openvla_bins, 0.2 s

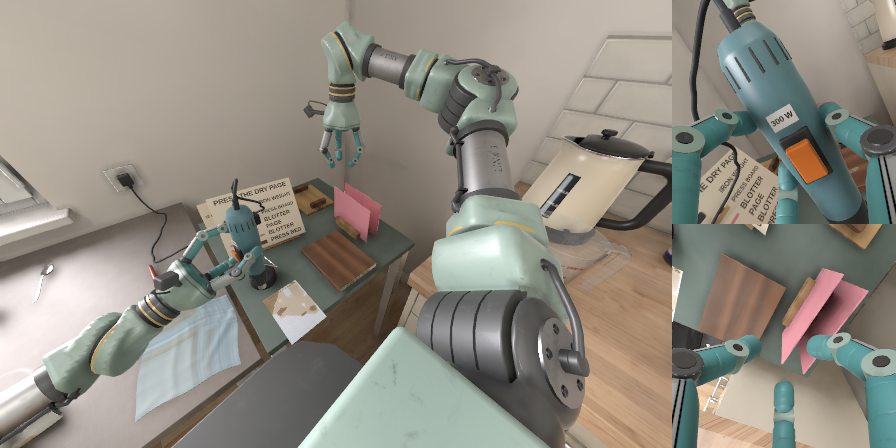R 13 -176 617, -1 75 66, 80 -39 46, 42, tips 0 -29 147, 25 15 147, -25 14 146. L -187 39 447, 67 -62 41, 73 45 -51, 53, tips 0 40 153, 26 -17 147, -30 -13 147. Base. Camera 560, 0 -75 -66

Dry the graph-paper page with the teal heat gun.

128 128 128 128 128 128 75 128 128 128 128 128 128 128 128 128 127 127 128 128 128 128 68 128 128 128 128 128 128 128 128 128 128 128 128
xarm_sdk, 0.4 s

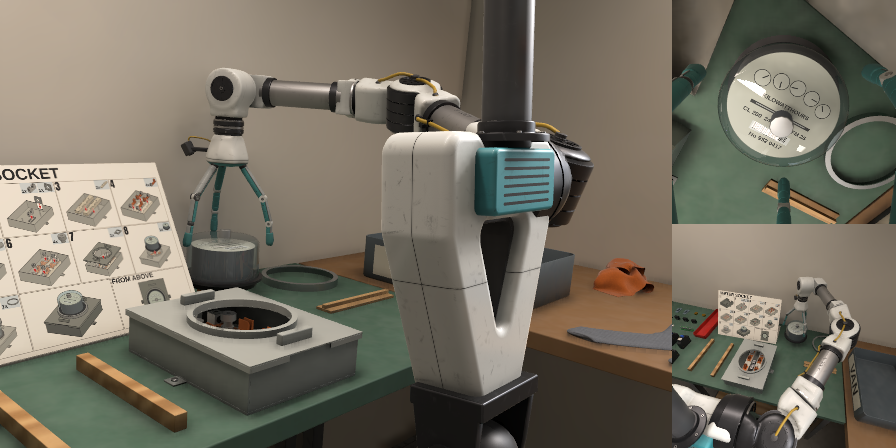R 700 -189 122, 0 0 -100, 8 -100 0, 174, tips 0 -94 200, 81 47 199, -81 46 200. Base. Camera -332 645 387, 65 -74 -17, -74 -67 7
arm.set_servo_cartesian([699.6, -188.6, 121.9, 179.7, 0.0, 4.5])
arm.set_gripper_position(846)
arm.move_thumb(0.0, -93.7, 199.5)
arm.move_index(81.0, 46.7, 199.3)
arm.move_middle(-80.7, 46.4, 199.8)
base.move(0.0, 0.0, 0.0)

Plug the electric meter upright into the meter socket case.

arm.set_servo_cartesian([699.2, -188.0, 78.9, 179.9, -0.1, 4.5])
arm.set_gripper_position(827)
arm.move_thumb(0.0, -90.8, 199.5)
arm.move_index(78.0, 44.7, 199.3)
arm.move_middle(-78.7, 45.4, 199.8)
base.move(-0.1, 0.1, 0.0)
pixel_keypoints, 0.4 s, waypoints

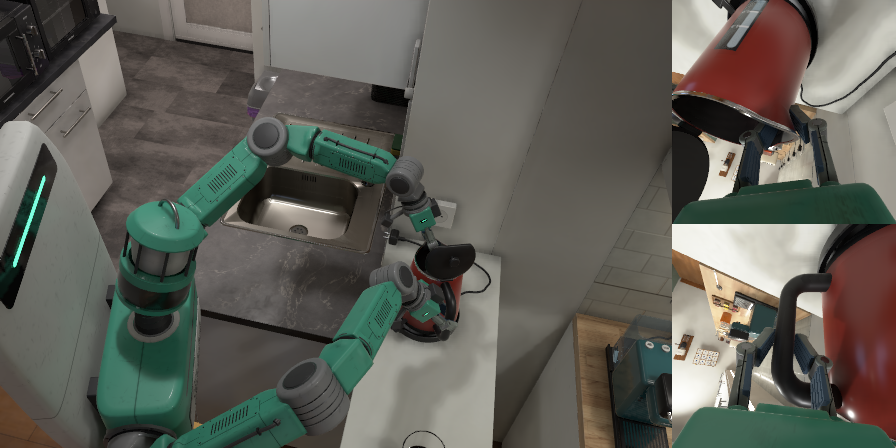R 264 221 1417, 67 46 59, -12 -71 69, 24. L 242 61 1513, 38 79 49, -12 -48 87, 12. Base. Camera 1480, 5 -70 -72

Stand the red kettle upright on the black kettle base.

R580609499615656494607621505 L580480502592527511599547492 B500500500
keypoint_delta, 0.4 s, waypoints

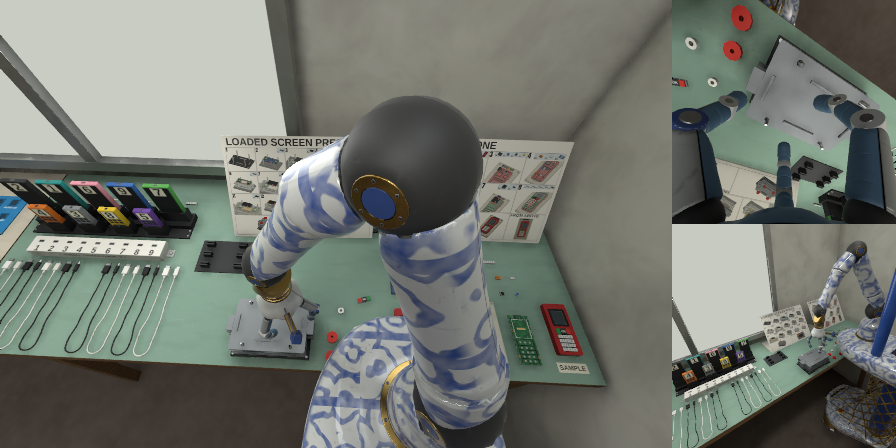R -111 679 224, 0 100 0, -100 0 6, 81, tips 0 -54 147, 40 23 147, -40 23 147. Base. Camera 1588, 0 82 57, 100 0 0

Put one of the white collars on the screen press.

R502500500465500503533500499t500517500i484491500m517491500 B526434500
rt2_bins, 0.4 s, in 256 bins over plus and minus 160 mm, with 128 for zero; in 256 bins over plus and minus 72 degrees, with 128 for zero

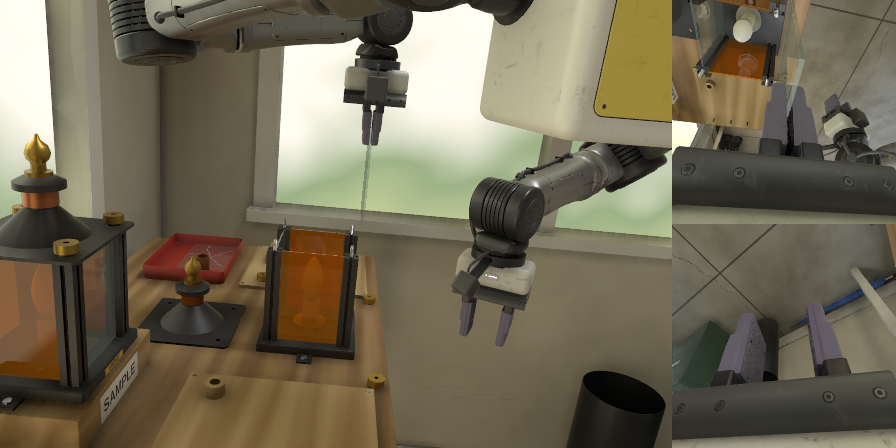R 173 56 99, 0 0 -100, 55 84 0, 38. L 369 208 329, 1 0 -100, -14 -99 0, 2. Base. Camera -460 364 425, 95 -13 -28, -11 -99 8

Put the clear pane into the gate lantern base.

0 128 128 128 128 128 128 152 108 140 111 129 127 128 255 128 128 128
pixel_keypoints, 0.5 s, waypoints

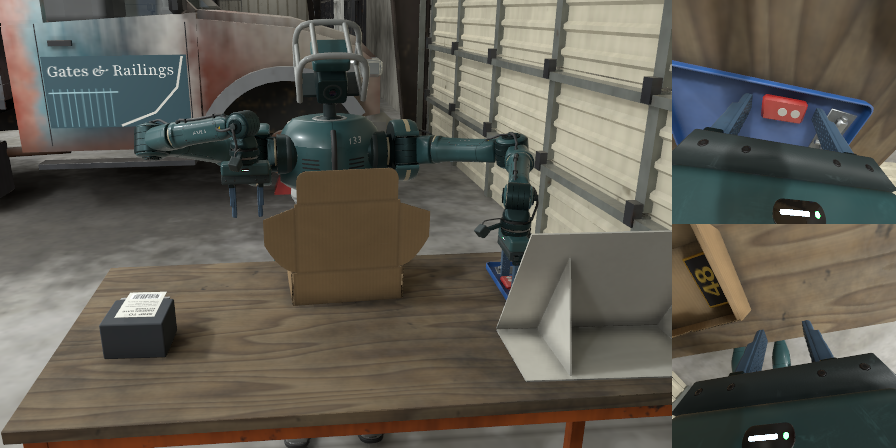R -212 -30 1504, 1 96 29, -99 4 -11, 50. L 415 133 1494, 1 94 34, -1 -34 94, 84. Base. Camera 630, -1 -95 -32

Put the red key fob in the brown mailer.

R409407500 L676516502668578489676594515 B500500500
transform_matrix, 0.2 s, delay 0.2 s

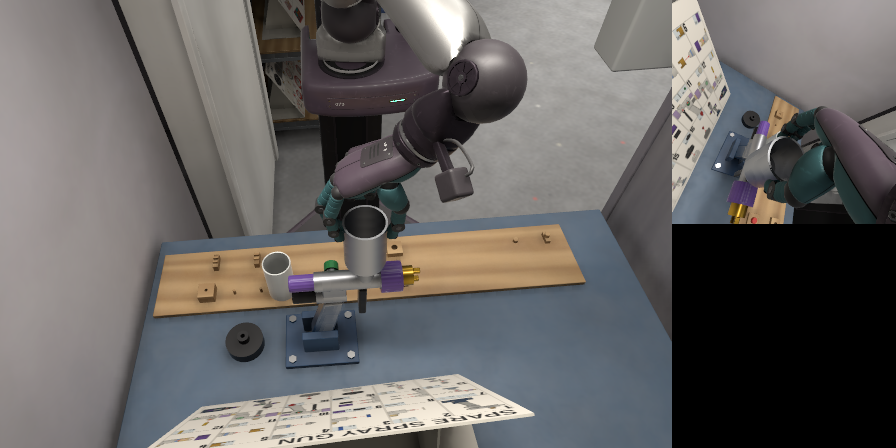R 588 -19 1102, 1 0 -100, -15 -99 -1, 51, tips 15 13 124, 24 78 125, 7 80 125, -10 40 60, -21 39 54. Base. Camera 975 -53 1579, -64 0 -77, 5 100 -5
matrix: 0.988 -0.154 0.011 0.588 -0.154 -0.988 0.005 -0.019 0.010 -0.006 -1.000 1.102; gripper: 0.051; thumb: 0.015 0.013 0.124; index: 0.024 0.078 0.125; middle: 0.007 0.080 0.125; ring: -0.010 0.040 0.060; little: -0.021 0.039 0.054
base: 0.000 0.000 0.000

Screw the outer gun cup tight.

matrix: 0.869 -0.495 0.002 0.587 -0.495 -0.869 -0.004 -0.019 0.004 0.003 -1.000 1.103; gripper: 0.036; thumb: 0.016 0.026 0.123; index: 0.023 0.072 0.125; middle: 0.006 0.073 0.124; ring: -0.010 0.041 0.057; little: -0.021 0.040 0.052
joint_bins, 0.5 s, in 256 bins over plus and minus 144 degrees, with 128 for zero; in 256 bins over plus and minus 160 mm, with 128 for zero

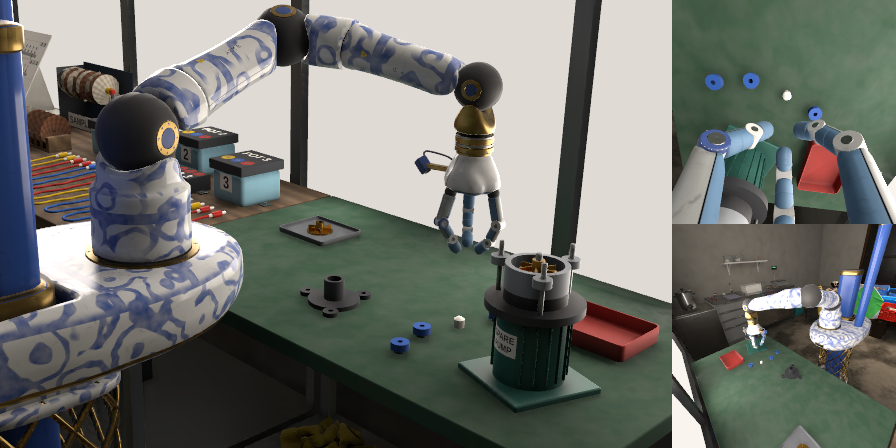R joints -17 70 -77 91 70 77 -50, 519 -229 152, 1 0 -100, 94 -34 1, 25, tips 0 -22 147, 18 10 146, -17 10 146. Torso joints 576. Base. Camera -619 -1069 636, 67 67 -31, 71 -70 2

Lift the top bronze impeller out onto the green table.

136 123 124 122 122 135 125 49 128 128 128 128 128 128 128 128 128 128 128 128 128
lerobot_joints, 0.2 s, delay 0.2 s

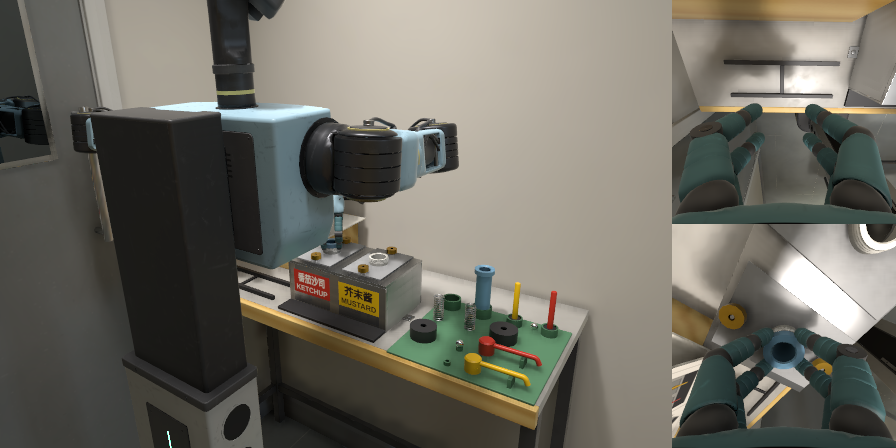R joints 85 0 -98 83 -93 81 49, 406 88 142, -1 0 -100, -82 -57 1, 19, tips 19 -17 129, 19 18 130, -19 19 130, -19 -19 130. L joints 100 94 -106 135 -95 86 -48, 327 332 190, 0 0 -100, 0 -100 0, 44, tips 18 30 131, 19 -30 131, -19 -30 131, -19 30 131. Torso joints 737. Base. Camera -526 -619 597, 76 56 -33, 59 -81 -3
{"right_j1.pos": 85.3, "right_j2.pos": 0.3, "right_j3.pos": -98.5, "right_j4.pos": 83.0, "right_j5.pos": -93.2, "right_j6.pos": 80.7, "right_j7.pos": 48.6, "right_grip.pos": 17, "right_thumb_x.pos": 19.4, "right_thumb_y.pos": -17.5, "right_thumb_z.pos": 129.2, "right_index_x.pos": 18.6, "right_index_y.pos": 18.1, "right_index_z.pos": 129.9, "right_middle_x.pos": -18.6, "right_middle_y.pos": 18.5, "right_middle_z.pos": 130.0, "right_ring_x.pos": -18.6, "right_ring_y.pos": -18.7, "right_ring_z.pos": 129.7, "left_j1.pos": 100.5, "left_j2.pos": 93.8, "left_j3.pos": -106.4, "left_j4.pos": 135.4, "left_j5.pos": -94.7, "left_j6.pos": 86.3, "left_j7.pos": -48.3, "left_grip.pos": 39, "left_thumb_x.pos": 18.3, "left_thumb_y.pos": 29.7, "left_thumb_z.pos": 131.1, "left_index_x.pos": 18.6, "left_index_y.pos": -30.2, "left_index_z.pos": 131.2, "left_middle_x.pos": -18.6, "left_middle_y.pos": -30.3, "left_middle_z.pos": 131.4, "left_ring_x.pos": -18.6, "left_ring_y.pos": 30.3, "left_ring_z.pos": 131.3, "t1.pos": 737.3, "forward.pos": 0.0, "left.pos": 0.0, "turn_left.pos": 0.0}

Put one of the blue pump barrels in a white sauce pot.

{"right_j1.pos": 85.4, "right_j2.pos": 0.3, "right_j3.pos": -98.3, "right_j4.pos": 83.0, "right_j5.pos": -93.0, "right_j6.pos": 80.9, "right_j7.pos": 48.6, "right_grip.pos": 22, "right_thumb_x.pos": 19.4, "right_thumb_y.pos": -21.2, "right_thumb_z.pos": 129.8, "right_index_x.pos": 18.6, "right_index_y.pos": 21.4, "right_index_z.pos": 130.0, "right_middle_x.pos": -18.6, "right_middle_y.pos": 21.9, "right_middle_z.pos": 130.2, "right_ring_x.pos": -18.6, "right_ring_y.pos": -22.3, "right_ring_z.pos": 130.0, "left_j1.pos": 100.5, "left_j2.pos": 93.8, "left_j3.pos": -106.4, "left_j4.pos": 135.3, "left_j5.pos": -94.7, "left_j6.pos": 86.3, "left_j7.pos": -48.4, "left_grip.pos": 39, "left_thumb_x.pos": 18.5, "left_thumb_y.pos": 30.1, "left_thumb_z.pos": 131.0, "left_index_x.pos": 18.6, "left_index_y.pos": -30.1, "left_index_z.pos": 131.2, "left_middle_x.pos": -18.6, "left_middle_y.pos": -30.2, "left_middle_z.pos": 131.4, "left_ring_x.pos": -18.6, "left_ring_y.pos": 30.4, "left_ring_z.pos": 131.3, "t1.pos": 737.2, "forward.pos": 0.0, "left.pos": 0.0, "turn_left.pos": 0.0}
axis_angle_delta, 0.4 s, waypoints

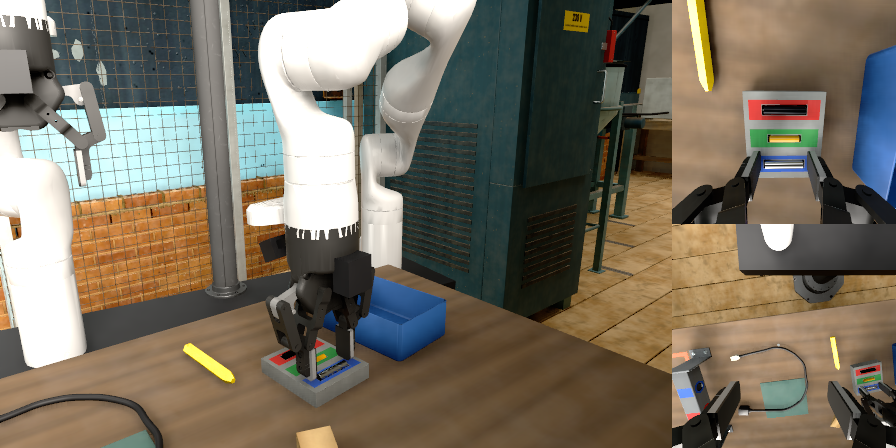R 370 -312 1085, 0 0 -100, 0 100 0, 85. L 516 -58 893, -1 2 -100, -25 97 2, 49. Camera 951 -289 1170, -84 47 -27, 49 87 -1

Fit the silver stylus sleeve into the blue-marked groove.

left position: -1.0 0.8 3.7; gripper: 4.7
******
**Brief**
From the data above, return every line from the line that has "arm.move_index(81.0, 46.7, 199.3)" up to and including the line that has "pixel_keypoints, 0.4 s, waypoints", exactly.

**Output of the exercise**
arm.move_index(81.0, 46.7, 199.3)
arm.move_middle(-80.7, 46.4, 199.8)
base.move(0.0, 0.0, 0.0)

Plug the electric meter upright into the meter socket case.

arm.set_servo_cartesian([699.2, -188.0, 78.9, 179.9, -0.1, 4.5])
arm.set_gripper_position(827)
arm.move_thumb(0.0, -90.8, 199.5)
arm.move_index(78.0, 44.7, 199.3)
arm.move_middle(-78.7, 45.4, 199.8)
base.move(-0.1, 0.1, 0.0)
pixel_keypoints, 0.4 s, waypoints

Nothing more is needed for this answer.